L'école Ferrer de Lausanne
Charles Hiemberg, Jean Wintsch, « L’Ecole Ferrer de Lausanne »,
Charles Hiemberg, Jean Wintsch, « L’Ecole Ferrer de Lausanne », Entremonde, 2009
« Un enseignement concret, pratique, vivant. » Telle fut la cause de l’Ecole Ferrer de Lausanne, ouverte de 1910 à 1919, d’abord à Chailly puis à la rue de la Madeleine. Comme son nom l’indique, cette institution se réclamait des « Ecoles modernes » fondées par le pédagogue libertaire Francisco Ferrer y Guardia (1859-1909). Il s’agissait de dispenser aux enfants de la classe ouvrière un enseignement plus libre, plus émancipateur que celui proposé par l’école publique (qui, justement, n’était ni libre ni émancipateur).
Il s’agissait de travailler de concert avec leurs parents et le monde ouvrier en général : « pour élever des enfants ouvriers il est peut-être bon de consulter les ouvriers ». Il s’agissait, enfin, de mettre en pratique une pédagogie qui, entre autres nouveautés scandaleuses, rassemblait garçons et filles dans la même salle de classe…
En soixante pages qui se lisent avec beaucoup de plaisir, ce livre confronte un texte de l’historien Charles Heimberg et un compte-rendu de Jean Wintsch, fondateur de l’école, qui revenait en 1919 sur cette aventure. Tous deux racontent une histoire mouvementée, rappellent les principes pédagogiques hérités de Ferrer, et ne cachent ni les échecs ni les limites de l’expérience : « Le personnel enseignant de l’Ecole Ferrer (…) fut en somme médiocre », écrit ainsi Jean Wintsch, catégorique.
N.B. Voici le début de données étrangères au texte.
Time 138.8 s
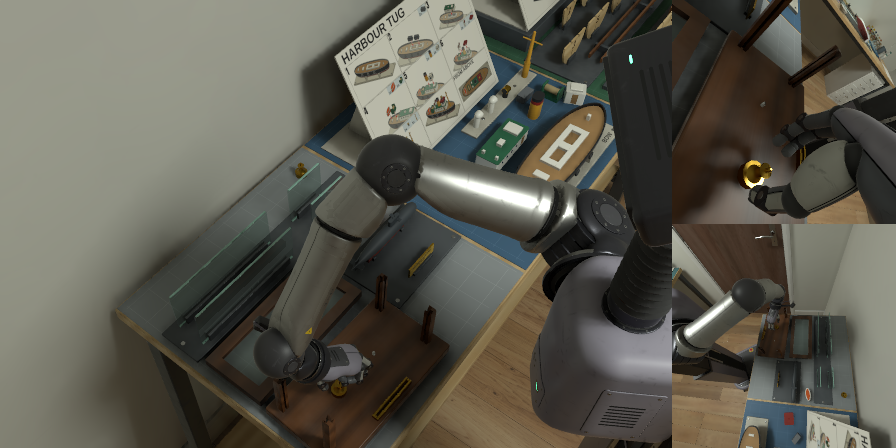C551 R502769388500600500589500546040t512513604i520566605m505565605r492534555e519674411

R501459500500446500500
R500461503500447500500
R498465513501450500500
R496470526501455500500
Au-delà d’une histoire parfois chaotique, ce qui est passionnant ici, c’est la modernité du discours. La mixité en classe n’est plus un tabou mais que dire des sanctions, des devoirs à la maison, du travail de groupe ? Sur tous ces sujets, la réflexion des pédagogues de l’Ecole Ferrer est toujours d’actualité. C’est pourquoi ce livre passionnera non seulement ceux qui s’intéressent à la pédagogie et à son histoire mais, plus largement tous ceux qui, parents ou non, côtoient régulièrement ces créatures étranges que sont les enfants.